One of a kind packages on lodging and lift tickets

Oh, really? What exactly are “one of a kind packages”? They’ve created a different package for each customer?

Colorado’s legendary snow is back.

Ah, yes, the legend of Colorado snow. No one knows for sure if it’s true, but what a wonderful story it is, handed down from generation to generation.

By popular demand

By popular demand, winter has returned? Perhaps that could be the basis of a cute commercial conceit. But as a single line that comes from nowhere and leads nowhere?

Endless sunshine

Well, dadgum! I’d a-thunk the sunshine disappears plum near every evening in Colorado in the winter. The things you learn from radio advertising.

“Amazing” ski resorts

Unless you’re referring to Kreskin, Randi, or The Amazing Race, only an amateur uses “amazing” to describe the advertised product or service. “Amazing” can be applied — with equal lack of effect — to virtually any product or service. (And while we’re at it: I’m sure Colorado’s ski resorts are quite nice. I have a hunch, however, that no experienced skiier or boarder is “amazed” by them.)

Confusing the audience is not a good thing:

First it was black. Then brown became the new black. Until grey became the new brown.

Were Colorado’s ski resorts previously black, brown and grey? What the heck are they talking about? Even if that makes sense to fashionistas (I wouldn’t know), it doesn’t make sense to skiiers and boarders.

Skiing is a kinesthetic experience: movement, speed, twists & turns, skis on snow, air rushing past. Why are they spending all that effort trying to get us to visualize “white” rather than to feel the sensation of skiing?

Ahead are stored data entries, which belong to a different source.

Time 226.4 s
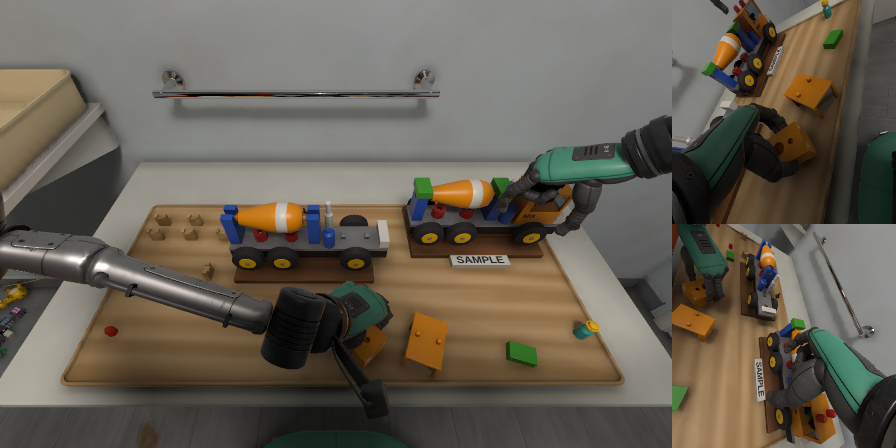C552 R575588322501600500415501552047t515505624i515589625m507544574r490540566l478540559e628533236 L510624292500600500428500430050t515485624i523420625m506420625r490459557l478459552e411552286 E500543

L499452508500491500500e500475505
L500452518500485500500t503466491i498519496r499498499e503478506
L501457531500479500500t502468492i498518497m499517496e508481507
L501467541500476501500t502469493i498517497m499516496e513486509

The male voice repeatedly focuses the listener’s attention not on skiing, not on skiiing in Colorado…but on the meaningless phrase, “winter white.” And we can hear him trying to sound cool. (Hint: If people can hear you trying to sound cool, you don’t.)

That ludicrous attempt at sounding cool combines with the amateurish echoing of “winter white” by the female voice. (I’m not certain, but that female sounds an awful lot like the woman delivering the body of the copy.) What is this: A commercial running on a major Los Angeles radio station or a college student’s first effort in Production 101?

The overall impact is smug. They sure sound impressed with themselves, don’t they?

Even their slogan (at the end) is unfocused:

See, do, eat, stay, go.

Is that specific to Colorado skiing?

Knott’s Berry Farm: “See, do, eat, stay, go.”

South of the Border: “See, do, eat, stay, go.”

South Dakota: “See, do, eat, stay, go.”

What is their Call To Action?

Be a part of the phenomenon.

Oh, okay, right. I’ll do that.

Advertising solves problems.

What problem does this commercial solve?